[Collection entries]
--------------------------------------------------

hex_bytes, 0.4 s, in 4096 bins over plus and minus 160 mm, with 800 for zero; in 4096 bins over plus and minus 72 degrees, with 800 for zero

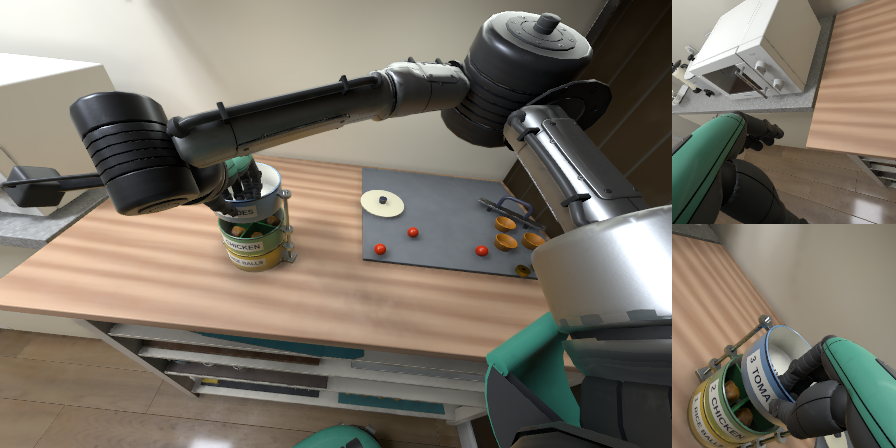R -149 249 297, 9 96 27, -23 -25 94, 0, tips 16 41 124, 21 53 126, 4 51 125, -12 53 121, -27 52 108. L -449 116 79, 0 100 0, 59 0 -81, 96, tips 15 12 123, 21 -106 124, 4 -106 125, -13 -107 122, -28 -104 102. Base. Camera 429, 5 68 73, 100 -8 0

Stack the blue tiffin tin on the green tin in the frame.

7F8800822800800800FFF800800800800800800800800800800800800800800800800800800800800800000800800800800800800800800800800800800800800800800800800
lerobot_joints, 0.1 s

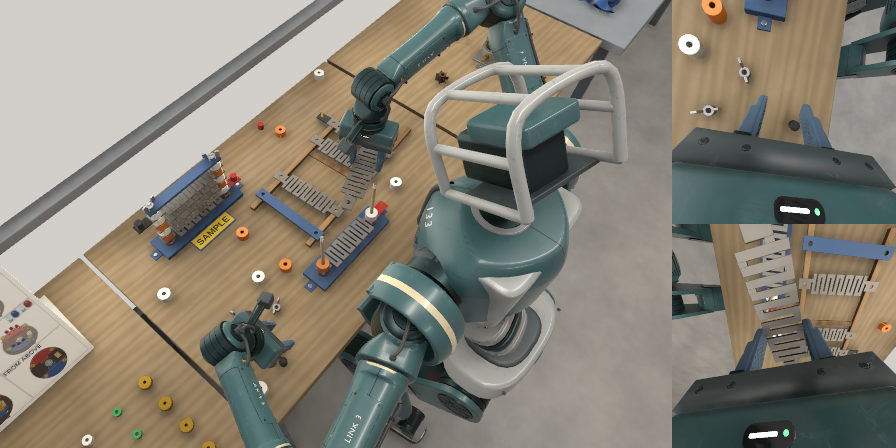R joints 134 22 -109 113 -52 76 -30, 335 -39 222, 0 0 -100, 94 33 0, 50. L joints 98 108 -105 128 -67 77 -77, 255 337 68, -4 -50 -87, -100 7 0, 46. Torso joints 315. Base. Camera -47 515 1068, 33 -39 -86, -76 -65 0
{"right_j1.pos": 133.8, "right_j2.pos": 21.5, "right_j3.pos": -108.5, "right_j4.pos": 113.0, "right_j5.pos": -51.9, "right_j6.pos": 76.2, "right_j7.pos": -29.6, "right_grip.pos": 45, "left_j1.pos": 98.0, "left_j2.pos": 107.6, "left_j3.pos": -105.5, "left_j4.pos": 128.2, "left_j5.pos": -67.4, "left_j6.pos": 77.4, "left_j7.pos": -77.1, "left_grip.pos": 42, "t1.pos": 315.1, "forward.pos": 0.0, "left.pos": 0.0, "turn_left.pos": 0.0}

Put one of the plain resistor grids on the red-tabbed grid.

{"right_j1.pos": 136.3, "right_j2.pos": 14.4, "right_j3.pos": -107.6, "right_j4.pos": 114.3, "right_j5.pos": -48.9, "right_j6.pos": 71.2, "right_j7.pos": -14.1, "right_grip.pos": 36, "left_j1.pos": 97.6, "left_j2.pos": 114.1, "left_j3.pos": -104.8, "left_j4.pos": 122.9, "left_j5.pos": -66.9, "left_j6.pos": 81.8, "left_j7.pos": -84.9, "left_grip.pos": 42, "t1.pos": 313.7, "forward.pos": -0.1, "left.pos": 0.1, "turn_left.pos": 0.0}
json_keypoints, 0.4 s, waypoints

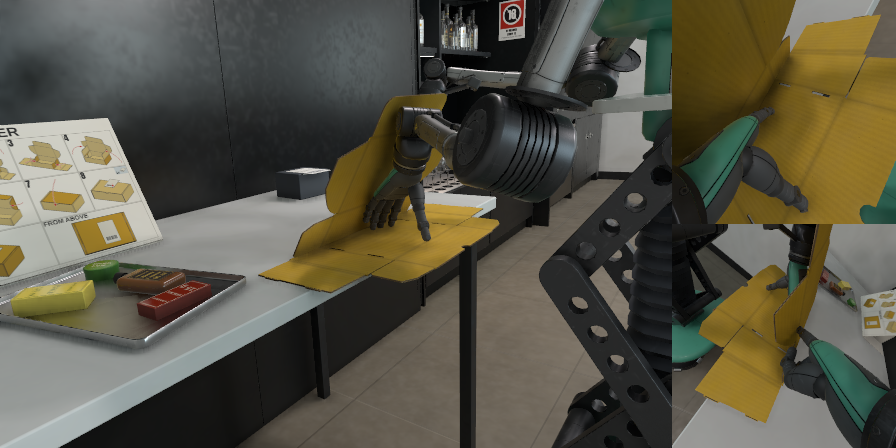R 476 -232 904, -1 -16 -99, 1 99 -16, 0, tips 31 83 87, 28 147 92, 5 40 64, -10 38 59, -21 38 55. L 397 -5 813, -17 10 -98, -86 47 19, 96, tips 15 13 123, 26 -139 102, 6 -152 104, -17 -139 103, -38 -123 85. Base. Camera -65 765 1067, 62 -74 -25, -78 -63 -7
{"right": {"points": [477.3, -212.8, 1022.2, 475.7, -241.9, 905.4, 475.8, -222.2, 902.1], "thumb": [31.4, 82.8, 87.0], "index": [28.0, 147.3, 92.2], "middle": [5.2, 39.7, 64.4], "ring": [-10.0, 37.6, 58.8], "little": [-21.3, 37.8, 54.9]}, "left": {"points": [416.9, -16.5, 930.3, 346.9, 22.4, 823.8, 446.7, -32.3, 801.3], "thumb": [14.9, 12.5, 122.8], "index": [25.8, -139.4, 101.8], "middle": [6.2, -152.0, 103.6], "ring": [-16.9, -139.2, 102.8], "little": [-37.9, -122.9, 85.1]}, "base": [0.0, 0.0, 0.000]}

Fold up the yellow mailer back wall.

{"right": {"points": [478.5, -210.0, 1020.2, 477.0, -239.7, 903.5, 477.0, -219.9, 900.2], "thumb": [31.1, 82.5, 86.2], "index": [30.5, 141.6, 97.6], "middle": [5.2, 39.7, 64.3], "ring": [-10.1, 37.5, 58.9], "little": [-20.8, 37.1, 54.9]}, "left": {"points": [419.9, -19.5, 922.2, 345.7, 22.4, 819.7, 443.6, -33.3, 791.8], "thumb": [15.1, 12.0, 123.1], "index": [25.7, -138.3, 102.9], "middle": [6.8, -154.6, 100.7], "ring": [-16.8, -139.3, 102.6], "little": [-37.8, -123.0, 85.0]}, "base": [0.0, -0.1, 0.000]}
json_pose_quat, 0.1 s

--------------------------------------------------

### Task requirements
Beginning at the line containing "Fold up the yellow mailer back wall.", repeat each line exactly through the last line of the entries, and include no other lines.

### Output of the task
Fold up the yellow mailer back wall.

{"right": {"points": [478.5, -210.0, 1020.2, 477.0, -239.7, 903.5, 477.0, -219.9, 900.2], "thumb": [31.1, 82.5, 86.2], "index": [30.5, 141.6, 97.6], "middle": [5.2, 39.7, 64.3], "ring": [-10.1, 37.5, 58.9], "little": [-20.8, 37.1, 54.9]}, "left": {"points": [419.9, -19.5, 922.2, 345.7, 22.4, 819.7, 443.6, -33.3, 791.8], "thumb": [15.1, 12.0, 123.1], "index": [25.7, -138.3, 102.9], "middle": [6.8, -154.6, 100.7], "ring": [-16.8, -139.3, 102.6], "little": [-37.8, -123.0, 85.0]}, "base": [0.0, -0.1, 0.000]}
json_pose_quat, 0.1 s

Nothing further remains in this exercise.